Projeto de Lei para privatizações dos Correios pode ser concluído em 2020!

A expectativa do ministro da Economia, Paulo Guedes, é tentar aprovar o projeto ainda em 2020, como forma de demonstrar avanço na agenda de desestatizações.

No final de maio de 2020, durante a live semanal feita em suas redes sociais, o presidente Jair Bolsonaro comentou sobre o desejo de privatizar estatais. Entre as empresas que o governo estuda estão os Correios. “Serviços melhores e mais baratos só podem existir com menos Estado e mais concorrência, via iniciativa privada”, comentou na época.

Além disso, o ministro das Comunicações, Fábio Faria, afirmou durante entrevista que a Magalu e outras quatro empresas já haviam manifestado interesse na privatização dos Correios.

De acordo com ele, esse processo ocorrerá ainda na gestão de Jair Bolsonaro. “Já tem cinco players interessados. A Magalu é um deles. O Amazon, a DHL, Fedex”, comentou o ministro em entrevista ao canal Café com Ferri.

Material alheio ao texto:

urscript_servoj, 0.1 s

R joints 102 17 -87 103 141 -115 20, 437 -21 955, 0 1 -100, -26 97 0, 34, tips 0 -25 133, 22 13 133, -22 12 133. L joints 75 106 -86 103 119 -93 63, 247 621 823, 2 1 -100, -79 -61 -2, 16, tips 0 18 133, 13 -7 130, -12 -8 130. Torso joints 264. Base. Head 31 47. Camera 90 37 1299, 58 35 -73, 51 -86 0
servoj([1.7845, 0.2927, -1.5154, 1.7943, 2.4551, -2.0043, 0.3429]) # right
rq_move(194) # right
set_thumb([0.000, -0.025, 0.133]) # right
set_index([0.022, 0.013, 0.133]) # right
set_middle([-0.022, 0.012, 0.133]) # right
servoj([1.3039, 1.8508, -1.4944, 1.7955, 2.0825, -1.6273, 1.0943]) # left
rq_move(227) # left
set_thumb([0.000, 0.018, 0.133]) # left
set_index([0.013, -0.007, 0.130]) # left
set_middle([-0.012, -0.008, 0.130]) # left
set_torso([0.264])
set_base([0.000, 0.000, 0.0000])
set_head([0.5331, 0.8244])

Por todas essas manifestações do governo, a expectativa é de que o trâmite de quebra de monopólio da estatal caminhe com agilidade. Os Correios apresentam um passivo de 14 bilhões de reais e correm o risco de precisar de recursos do Tesouro para custear suas operações, de acordo com informações do Ministério da Economia e das Comunicações.

Sobre os Correios

A Empresa Brasileira de Correios e Telégrafos (ETC) foi fundada em 20 de março de 1969 e 54,3% de seus faturamentos são resultado dos serviços postais exclusivos, como cartas, telegramas e correspondências agrupadas.

Aliado a esses serviços, existe também a prestação de atividades financeiros nas agências físicas, o que reflete imediatamente na inclusão bancária de milhões de brasileiros. "Desde a criação do Banco Postal, milhares de pessoas, que antes tinham que se deslocar para uma cidade vizinha para realizar uma simples operação bancária, agora contam com a comodidade de tudo poder ser feito na própria cidade onde moram", enfatiza a direção da empresa.

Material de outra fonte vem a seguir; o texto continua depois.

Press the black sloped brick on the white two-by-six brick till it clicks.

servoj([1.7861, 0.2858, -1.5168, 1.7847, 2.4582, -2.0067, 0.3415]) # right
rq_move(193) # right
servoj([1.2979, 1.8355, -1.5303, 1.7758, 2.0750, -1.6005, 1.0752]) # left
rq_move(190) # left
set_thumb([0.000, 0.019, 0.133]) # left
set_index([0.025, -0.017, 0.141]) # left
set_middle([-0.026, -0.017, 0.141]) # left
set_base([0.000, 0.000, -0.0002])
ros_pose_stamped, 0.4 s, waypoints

Além disso, a empresa oferece soluções com tecnologia de ponta, para atender às necessidades de comunicação das empresas e instituições. Um bom exemplo é o Sedex, que já existe há mais de 36 anos, e promove entrega mais rápida de envios.

Márcia Andréia
Redatora
Jornalista no Portal Concursos no Brasil, estudou Comunicação Social, com habilitação em Jornalismo, na Universidade Estadual do Sudoeste da Bahia (UESB), pós-graduanda em Publicidade e Propaganda pela Faculdade Dom Alberto.
Atuou na produção da Record Bahia, na assessoria de comunicação da Prefeitura de Correntina - BA, na redação do Jornal do Sudoeste, dentre outras atividades na área de propaganda.

Compartilhe

Comentários

Especial PRF

Veja mais »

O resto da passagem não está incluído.